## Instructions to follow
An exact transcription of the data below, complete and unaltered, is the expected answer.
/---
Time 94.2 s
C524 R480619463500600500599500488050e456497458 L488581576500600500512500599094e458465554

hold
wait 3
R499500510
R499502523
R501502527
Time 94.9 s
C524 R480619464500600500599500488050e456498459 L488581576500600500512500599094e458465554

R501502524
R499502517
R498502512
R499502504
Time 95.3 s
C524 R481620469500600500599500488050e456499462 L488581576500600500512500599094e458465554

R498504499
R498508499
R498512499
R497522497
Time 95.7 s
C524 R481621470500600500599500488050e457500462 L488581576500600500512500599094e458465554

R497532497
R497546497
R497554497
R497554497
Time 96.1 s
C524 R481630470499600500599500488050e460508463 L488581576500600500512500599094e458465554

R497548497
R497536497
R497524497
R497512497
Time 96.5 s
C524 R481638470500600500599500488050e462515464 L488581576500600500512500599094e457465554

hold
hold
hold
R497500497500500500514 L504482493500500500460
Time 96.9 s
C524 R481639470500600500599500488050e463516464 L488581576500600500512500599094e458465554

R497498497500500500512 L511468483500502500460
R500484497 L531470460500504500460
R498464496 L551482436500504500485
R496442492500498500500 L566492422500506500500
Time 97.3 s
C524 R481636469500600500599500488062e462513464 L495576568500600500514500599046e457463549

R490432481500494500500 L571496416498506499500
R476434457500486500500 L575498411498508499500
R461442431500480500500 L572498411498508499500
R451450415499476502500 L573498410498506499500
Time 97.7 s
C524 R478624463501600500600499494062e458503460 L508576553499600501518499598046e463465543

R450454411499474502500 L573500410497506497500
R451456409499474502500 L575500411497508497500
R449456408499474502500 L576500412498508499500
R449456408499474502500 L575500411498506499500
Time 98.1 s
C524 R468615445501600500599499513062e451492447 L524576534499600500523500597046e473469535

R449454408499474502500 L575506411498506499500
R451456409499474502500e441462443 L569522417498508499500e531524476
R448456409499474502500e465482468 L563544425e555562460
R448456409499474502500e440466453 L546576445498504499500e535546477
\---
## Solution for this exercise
Time 94.2 s
C524 R480619463500600500599500488050e456497458 L488581576500600500512500599094e458465554

hold
wait 3
R499500510
R499502523
R501502527
Time 94.9 s
C524 R480619464500600500599500488050e456498459 L488581576500600500512500599094e458465554

R501502524
R499502517
R498502512
R499502504
Time 95.3 s
C524 R481620469500600500599500488050e456499462 L488581576500600500512500599094e458465554

R498504499
R498508499
R498512499
R497522497
Time 95.7 s
C524 R481621470500600500599500488050e457500462 L488581576500600500512500599094e458465554

R497532497
R497546497
R497554497
R497554497
Time 96.1 s
C524 R481630470499600500599500488050e460508463 L488581576500600500512500599094e458465554

R497548497
R497536497
R497524497
R497512497
Time 96.5 s
C524 R481638470500600500599500488050e462515464 L488581576500600500512500599094e457465554

hold
hold
hold
R497500497500500500514 L504482493500500500460
Time 96.9 s
C524 R481639470500600500599500488050e463516464 L488581576500600500512500599094e458465554

R497498497500500500512 L511468483500502500460
R500484497 L531470460500504500460
R498464496 L551482436500504500485
R496442492500498500500 L566492422500506500500
Time 97.3 s
C524 R481636469500600500599500488062e462513464 L495576568500600500514500599046e457463549

R490432481500494500500 L571496416498506499500
R476434457500486500500 L575498411498508499500
R461442431500480500500 L572498411498508499500
R451450415499476502500 L573498410498506499500
Time 97.7 s
C524 R478624463501600500600499494062e458503460 L508576553499600501518499598046e463465543

R450454411499474502500 L573500410497506497500
R451456409499474502500 L575500411497508497500
R449456408499474502500 L576500412498508499500
R449456408499474502500 L575500411498506499500
Time 98.1 s
C524 R468615445501600500599499513062e451492447 L524576534499600500523500597046e473469535

R449454408499474502500 L575506411498506499500
R451456409499474502500e441462443 L569522417498508499500e531524476
R448456409499474502500e465482468 L563544425e555562460
R448456409499474502500e440466453 L546576445498504499500e535546477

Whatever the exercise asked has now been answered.